Little wonder despairing Greeks elected an anti-austerity government run by a hard-Left party promising to restore national dignity, protect pensions and boost the minimum wage at the start of this year. But the posturing leftists of Syriza seem no more of a match for the crisis than their lame predecessors. In recent days, they have resorted to scrabbling around for cash to continue paying off the nation’s debts, sparking panic over the safety of bank deposits after ordering hospitals and local authorities to hand over any remaining reserves.

Now there is another tense stand-off between the Greek government and its creditors as Athens resists further VAT increases, benefit reductions and pension cuts to trim its debt mountain. Yesterday Greece, in a show of defiance, refused to make the E305 million (£218 million) payment to the International Monetary Fund due today. And it is supposed to repay another €10 billion to its creditors over the next three months, while still finding the cash to pay its pensions, public sector salaries and social security payments.

Surely it is time to face reality and accept the futility of Greece remaining in the euro? This is not something to suggest lightly, given the painful consequences for all concerned. Good people who have played by the rules, worked hard all their lives and put aside savings would suffer in a Grexit as a revived drachma would inevitably slump in value – unlike some feather-bedded public sector workers.
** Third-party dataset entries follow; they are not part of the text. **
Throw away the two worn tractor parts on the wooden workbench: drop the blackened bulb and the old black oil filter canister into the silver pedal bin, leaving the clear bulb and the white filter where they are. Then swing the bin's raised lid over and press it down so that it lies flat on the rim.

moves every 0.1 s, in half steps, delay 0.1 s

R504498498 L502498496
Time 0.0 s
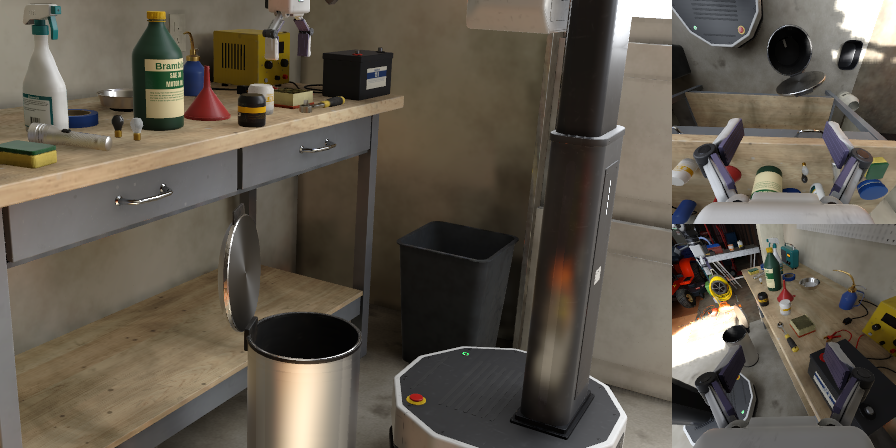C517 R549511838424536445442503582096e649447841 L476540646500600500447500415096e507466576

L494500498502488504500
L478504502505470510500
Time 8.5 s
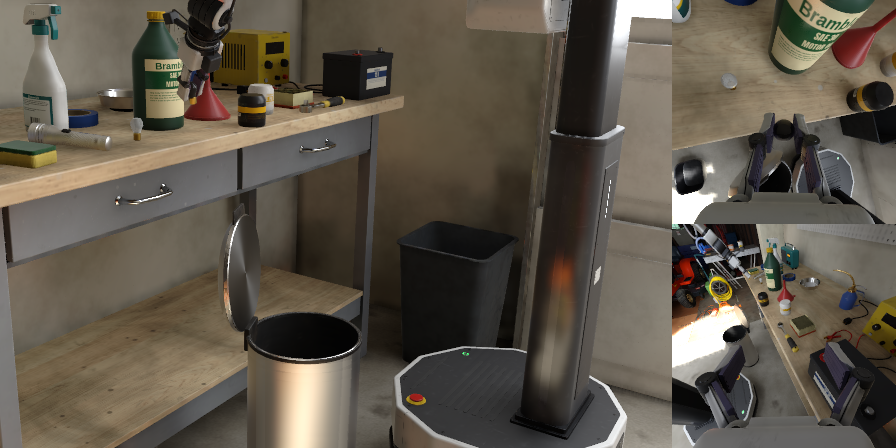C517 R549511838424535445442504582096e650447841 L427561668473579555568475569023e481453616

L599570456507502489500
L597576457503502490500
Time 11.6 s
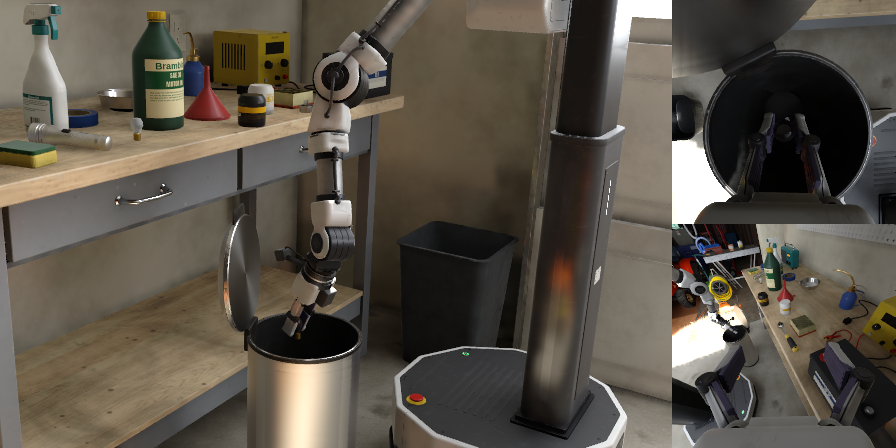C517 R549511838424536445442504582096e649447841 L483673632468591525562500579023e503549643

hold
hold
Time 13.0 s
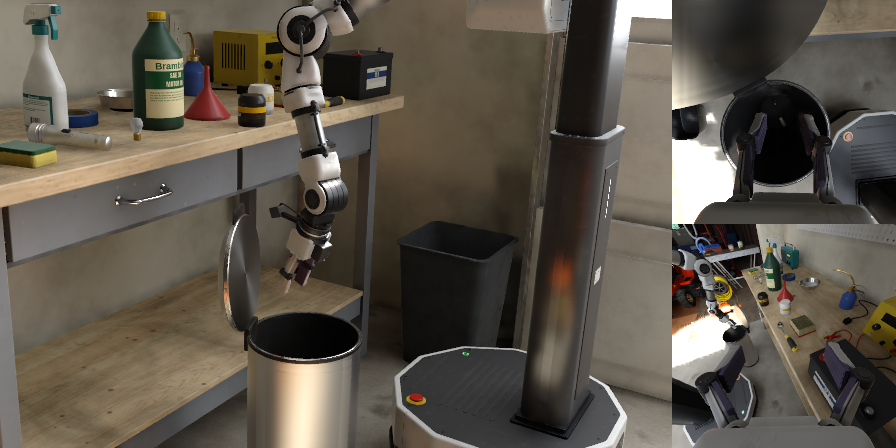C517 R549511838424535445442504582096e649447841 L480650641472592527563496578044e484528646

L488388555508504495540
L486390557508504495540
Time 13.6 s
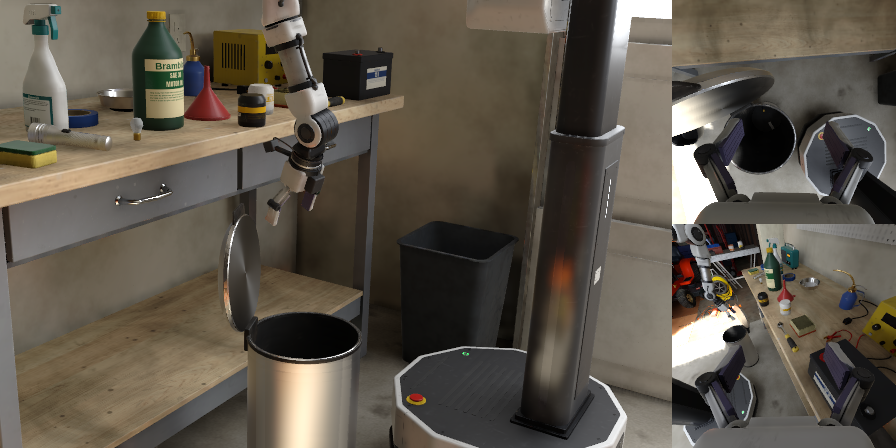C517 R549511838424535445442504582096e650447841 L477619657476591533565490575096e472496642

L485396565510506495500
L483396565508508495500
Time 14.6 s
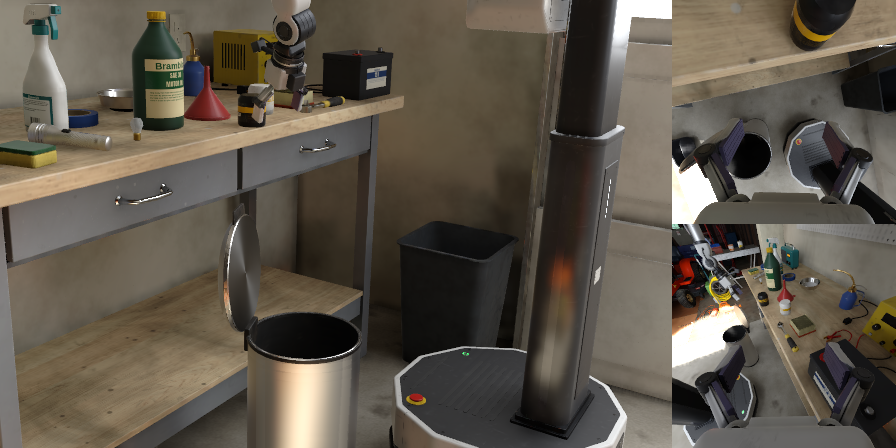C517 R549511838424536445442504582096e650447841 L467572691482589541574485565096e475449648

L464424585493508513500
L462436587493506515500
And never believe those myths about Greeks being feckless – they work much longer hours than the Germans do and have more entrepreneurs per head than any other European nation.

But there is no point in avoiding the drastic disruption of abandoning the euro if the alternative is many more years of this dismal slow-drag stagnation, inflamed by “structural reforms” imposed by zealots determined to protect the single currency.
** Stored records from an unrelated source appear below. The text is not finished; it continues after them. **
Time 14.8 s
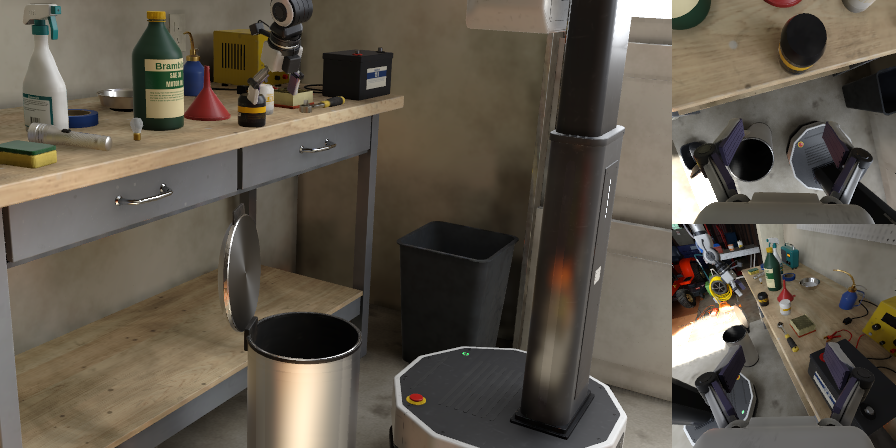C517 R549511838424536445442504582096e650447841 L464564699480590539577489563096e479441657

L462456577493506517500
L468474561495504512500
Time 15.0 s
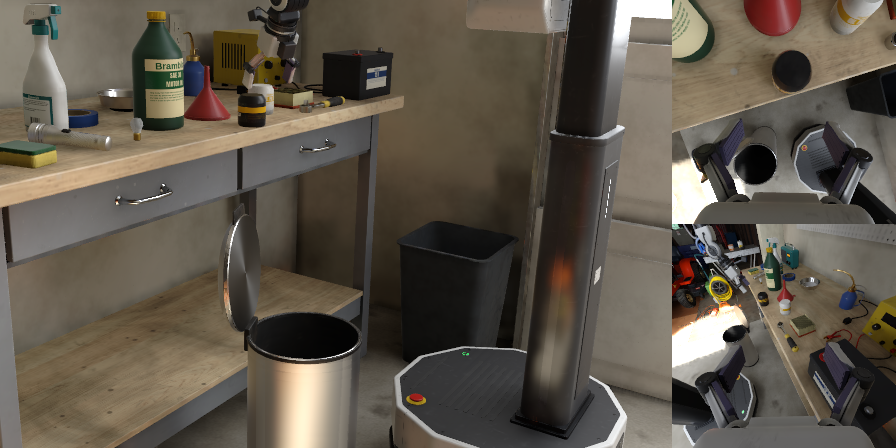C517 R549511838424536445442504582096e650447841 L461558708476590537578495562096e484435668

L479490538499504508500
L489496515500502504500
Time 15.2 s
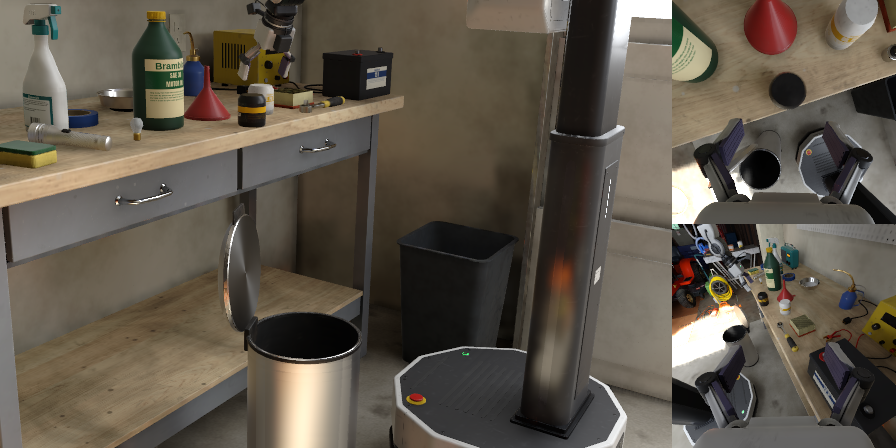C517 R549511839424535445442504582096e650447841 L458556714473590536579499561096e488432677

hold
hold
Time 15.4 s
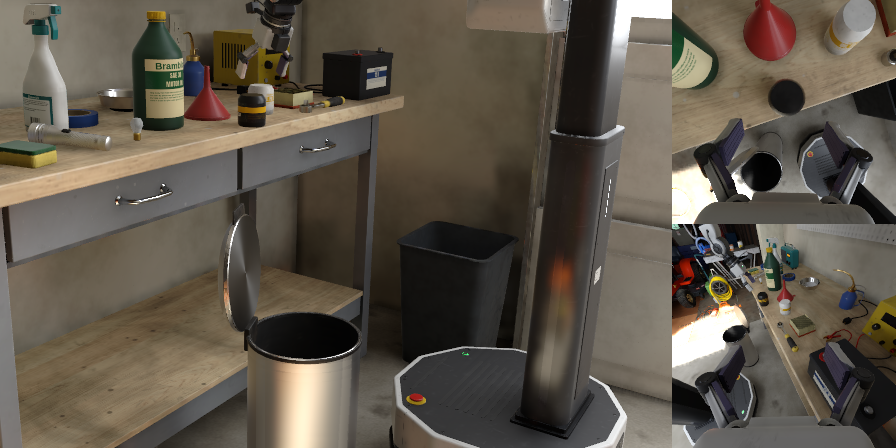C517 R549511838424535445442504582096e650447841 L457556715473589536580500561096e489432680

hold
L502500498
One curious aspect of this crisis, incidentally, is how a project designed to bring Europe closer together has ended up exacerbating divisions and encouraging nationalism. Not just in the obvious way, with the rise of extremist far-Right organisations such as Golden Dawn in Greece. But look at how the German tabloids scream about greedy Greeks soaking up their hard-earned cash. Or at the Nazi jibes abounding in the Greek media and Syriza’s showboating leader reviving claims for reparations over wartime atrocities during a trip to Berlin.

The short-term impact of Grexit would be intense pain for a population that has endured enough agony in recent years. There are fears of civil unrest. But the sharp devaluation and spike in prices might be just temporary, which is why many analysts think it would be beneficial in the longer run. Capital Economics predicted that a well-managed exit ‘could even end up as a favourable economic development for both Greece and the rest of the eurozone’. Meanwhile, the risk of contagion spreading across southern Europe seems less likely than it did in the earlier stages of the financial meltdown.
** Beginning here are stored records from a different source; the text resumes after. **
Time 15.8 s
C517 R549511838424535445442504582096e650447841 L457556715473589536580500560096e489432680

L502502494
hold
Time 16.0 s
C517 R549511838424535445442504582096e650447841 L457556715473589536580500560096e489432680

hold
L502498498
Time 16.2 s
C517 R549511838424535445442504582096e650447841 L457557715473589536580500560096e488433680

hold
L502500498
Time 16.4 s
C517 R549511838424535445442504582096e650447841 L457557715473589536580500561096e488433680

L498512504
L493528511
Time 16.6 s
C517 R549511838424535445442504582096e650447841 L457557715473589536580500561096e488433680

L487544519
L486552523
One impressive aspect of the Greek reaction to the crisis has been the way families and communities have rallied round to help those hit hard. These are most obvious with the soup kitchens, the clothes banks, the scavenging for food at street markets. But it is also there in the quiet desperation you hear from speaking to people such as the solitary family member in work sharing her income with relatives, or the teacher taking food in to school to stop pupils fainting. ‘I feel ashamed and angry at the Greek politicians and the dictatorship of the mediocrities in Europe,’ one young woman at a soup kitchen told me. ‘This is not the Europe of solidarity they talk about.’

As Greece’s leaders bicker once again with their paymasters over the terms of their latest bailout, it is hard to argue with such angry sentiments as the country that gave birth to democracy is slowly strangled by the currency meant to be its modern salvation. Deal or no deal, surely it is time for the Greeks to confront their modern-day chimera.